Think for Yourself, Buffett Style

We've written twice about the pending hostile takeover of Cadbury by Kraft. As an illustration of the Agency Dilemma or principal-agent problem and a quick followup. The story continues to remain interesting (at least to me- hey, I find this stuff dramatic, ok? Some like football, I like hostile takeovers. Call me a finance nerd!) Anyway, Kraft's largest shareholder is none other than Warren Buffett's Berkshire Hathaway. Berkshire owns some 9.4% of the company, a significant voting block. Kraft just sent out proxies for a "special shareholder meeting". "Special" shareholder meetings are not, as one might assume, some grand event to celebrate the company's success complete with band, sushi buffet, dancing and balloons.

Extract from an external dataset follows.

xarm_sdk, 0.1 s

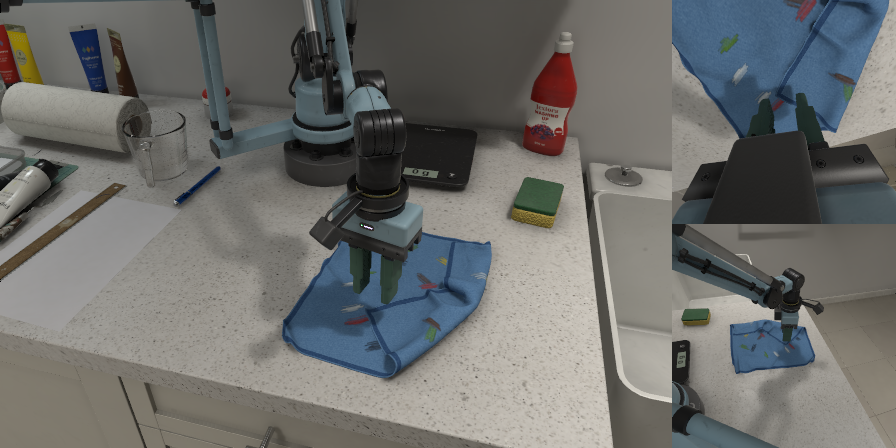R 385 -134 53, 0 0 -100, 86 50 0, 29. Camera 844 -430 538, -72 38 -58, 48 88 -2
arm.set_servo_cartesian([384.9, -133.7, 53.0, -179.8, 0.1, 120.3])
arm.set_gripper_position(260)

Rather, "special" shareholder meetings are those shareholder meetings called outside of the normal annual meeting. Thus, they are "special" in the respect they aren't your regularly scheduled program. Disappointing, I know. Moving on, Kraft sent out the proxies to
"vote on a proposal to approve issuing up to 370 million shares of Kraft Foods Inc. Class A common stock in connection with our proposed acquisition of Cadbury plc, including any issuance of shares of Kraft Foods Inc. Class A common stock to finance the proposed aquisition."

That seem ok, right?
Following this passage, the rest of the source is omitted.